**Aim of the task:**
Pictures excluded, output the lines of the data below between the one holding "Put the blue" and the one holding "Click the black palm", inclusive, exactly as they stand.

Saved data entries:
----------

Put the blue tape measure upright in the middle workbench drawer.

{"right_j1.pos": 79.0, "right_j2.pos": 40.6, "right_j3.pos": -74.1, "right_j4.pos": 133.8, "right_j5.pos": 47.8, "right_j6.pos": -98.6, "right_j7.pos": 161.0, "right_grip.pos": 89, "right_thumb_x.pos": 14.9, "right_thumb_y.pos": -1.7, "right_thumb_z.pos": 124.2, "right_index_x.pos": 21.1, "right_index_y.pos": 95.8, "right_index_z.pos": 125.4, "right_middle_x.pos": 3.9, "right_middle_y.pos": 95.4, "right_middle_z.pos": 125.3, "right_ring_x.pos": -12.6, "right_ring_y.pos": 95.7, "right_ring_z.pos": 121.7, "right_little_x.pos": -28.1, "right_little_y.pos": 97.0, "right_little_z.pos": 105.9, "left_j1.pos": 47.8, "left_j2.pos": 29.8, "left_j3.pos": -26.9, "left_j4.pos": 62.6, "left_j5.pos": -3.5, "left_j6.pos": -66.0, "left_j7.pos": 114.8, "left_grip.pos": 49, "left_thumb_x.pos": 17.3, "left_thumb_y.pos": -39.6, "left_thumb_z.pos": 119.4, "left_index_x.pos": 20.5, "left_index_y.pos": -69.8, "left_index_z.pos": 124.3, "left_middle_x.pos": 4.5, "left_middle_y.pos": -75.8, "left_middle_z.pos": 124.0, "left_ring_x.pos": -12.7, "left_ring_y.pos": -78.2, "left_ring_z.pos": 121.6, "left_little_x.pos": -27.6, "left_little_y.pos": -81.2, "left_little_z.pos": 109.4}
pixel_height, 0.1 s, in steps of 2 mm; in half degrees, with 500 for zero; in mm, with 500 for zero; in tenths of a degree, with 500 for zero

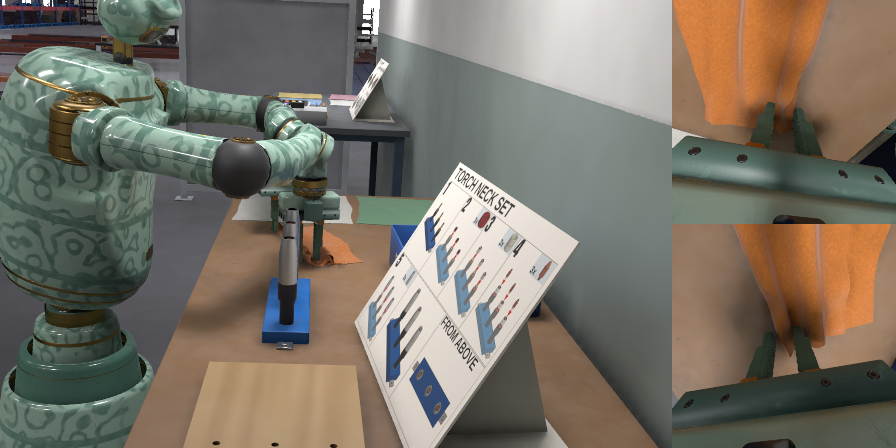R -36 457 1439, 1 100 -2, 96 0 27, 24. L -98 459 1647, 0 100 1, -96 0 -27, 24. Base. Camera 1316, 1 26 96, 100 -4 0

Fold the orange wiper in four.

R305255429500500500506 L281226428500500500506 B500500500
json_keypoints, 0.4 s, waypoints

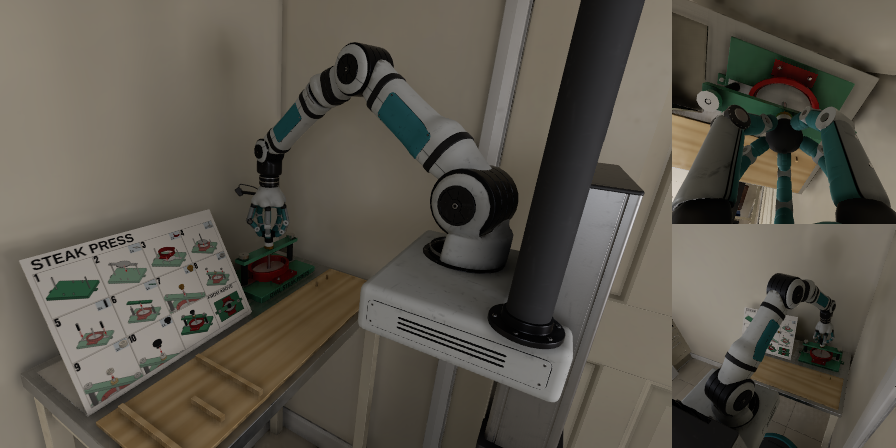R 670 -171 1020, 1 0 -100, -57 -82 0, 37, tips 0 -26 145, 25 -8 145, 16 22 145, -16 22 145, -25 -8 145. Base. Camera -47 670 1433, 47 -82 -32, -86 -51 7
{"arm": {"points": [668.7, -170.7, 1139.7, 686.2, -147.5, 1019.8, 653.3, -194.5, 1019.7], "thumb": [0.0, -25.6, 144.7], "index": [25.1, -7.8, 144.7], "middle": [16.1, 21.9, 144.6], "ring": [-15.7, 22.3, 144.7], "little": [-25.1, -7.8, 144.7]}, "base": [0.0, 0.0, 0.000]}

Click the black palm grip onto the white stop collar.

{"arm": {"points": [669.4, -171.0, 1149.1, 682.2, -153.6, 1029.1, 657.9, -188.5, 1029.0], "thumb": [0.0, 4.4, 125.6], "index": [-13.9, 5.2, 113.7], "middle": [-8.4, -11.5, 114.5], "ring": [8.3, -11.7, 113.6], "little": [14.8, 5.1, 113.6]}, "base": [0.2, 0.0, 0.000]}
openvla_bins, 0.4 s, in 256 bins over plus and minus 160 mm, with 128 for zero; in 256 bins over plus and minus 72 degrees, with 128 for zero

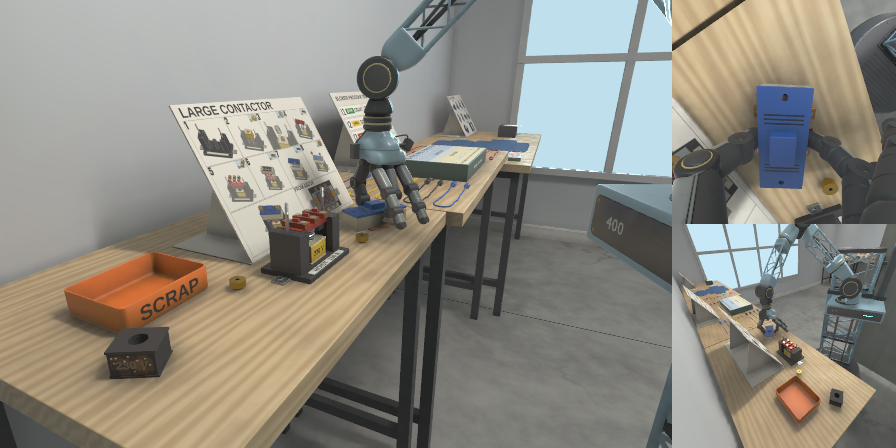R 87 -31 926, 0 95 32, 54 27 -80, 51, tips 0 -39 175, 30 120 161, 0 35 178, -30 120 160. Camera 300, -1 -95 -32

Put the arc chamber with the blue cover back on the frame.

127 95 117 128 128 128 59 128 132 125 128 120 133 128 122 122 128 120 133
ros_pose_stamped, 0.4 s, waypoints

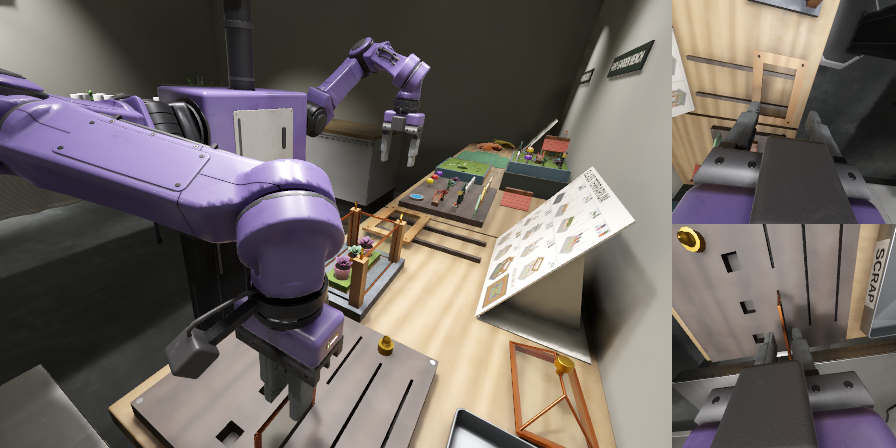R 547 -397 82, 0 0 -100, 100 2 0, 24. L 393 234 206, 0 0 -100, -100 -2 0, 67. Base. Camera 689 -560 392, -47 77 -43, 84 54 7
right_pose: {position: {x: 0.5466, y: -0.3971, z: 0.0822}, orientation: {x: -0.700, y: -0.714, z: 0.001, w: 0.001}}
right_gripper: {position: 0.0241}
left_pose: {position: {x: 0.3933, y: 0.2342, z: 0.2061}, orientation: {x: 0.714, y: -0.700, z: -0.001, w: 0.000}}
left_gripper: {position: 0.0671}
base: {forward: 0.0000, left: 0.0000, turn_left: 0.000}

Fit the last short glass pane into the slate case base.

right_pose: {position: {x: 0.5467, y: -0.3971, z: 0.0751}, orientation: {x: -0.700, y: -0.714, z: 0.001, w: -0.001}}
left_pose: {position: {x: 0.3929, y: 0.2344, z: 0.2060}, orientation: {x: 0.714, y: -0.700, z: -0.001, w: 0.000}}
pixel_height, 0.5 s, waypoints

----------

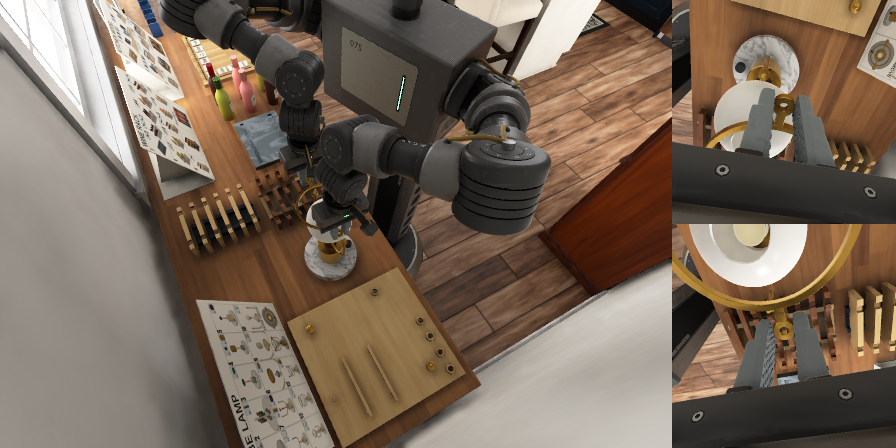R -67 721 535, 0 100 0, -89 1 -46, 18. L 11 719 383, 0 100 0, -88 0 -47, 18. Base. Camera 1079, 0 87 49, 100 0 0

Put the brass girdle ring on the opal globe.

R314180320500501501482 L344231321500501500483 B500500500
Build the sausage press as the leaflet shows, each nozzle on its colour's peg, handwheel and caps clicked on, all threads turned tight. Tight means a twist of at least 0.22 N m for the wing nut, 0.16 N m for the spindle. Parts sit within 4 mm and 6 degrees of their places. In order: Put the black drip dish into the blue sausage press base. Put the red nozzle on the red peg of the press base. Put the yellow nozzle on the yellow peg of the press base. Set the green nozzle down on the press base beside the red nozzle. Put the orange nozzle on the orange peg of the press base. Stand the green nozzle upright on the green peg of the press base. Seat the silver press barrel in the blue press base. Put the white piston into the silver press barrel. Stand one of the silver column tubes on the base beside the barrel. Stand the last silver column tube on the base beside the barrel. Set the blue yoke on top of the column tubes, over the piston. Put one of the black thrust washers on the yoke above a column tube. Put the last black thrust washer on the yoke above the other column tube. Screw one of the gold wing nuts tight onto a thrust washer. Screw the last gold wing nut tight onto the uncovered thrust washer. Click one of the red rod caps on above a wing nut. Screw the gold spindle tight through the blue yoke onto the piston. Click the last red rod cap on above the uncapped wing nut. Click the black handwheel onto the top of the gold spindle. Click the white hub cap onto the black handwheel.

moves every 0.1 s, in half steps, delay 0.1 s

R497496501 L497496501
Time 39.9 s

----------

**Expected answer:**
Put the blue tape measure upright in the middle workbench drawer.

{"right_j1.pos": 79.0, "right_j2.pos": 40.6, "right_j3.pos": -74.1, "right_j4.pos": 133.8, "right_j5.pos": 47.8, "right_j6.pos": -98.6, "right_j7.pos": 161.0, "right_grip.pos": 89, "right_thumb_x.pos": 14.9, "right_thumb_y.pos": -1.7, "right_thumb_z.pos": 124.2, "right_index_x.pos": 21.1, "right_index_y.pos": 95.8, "right_index_z.pos": 125.4, "right_middle_x.pos": 3.9, "right_middle_y.pos": 95.4, "right_middle_z.pos": 125.3, "right_ring_x.pos": -12.6, "right_ring_y.pos": 95.7, "right_ring_z.pos": 121.7, "right_little_x.pos": -28.1, "right_little_y.pos": 97.0, "right_little_z.pos": 105.9, "left_j1.pos": 47.8, "left_j2.pos": 29.8, "left_j3.pos": -26.9, "left_j4.pos": 62.6, "left_j5.pos": -3.5, "left_j6.pos": -66.0, "left_j7.pos": 114.8, "left_grip.pos": 49, "left_thumb_x.pos": 17.3, "left_thumb_y.pos": -39.6, "left_thumb_z.pos": 119.4, "left_index_x.pos": 20.5, "left_index_y.pos": -69.8, "left_index_z.pos": 124.3, "left_middle_x.pos": 4.5, "left_middle_y.pos": -75.8, "left_middle_z.pos": 124.0, "left_ring_x.pos": -12.7, "left_ring_y.pos": -78.2, "left_ring_z.pos": 121.6, "left_little_x.pos": -27.6, "left_little_y.pos": -81.2, "left_little_z.pos": 109.4}
pixel_height, 0.1 s, in steps of 2 mm; in half degrees, with 500 for zero; in mm, with 500 for zero; in tenths of a degree, with 500 for zero

R -36 457 1439, 1 100 -2, 96 0 27, 24. L -98 459 1647, 0 100 1, -96 0 -27, 24. Base. Camera 1316, 1 26 96, 100 -4 0

Fold the orange wiper in four.

R305255429500500500506 L281226428500500500506 B500500500
json_keypoints, 0.4 s, waypoints

R 670 -171 1020, 1 0 -100, -57 -82 0, 37, tips 0 -26 145, 25 -8 145, 16 22 145, -16 22 145, -25 -8 145. Base. Camera -47 670 1433, 47 -82 -32, -86 -51 7
{"arm": {"points": [668.7, -170.7, 1139.7, 686.2, -147.5, 1019.8, 653.3, -194.5, 1019.7], "thumb": [0.0, -25.6, 144.7], "index": [25.1, -7.8, 144.7], "middle": [16.1, 21.9, 144.6], "ring": [-15.7, 22.3, 144.7], "little": [-25.1, -7.8, 144.7]}, "base": [0.0, 0.0, 0.000]}

Click the black palm grip onto the white stop collar.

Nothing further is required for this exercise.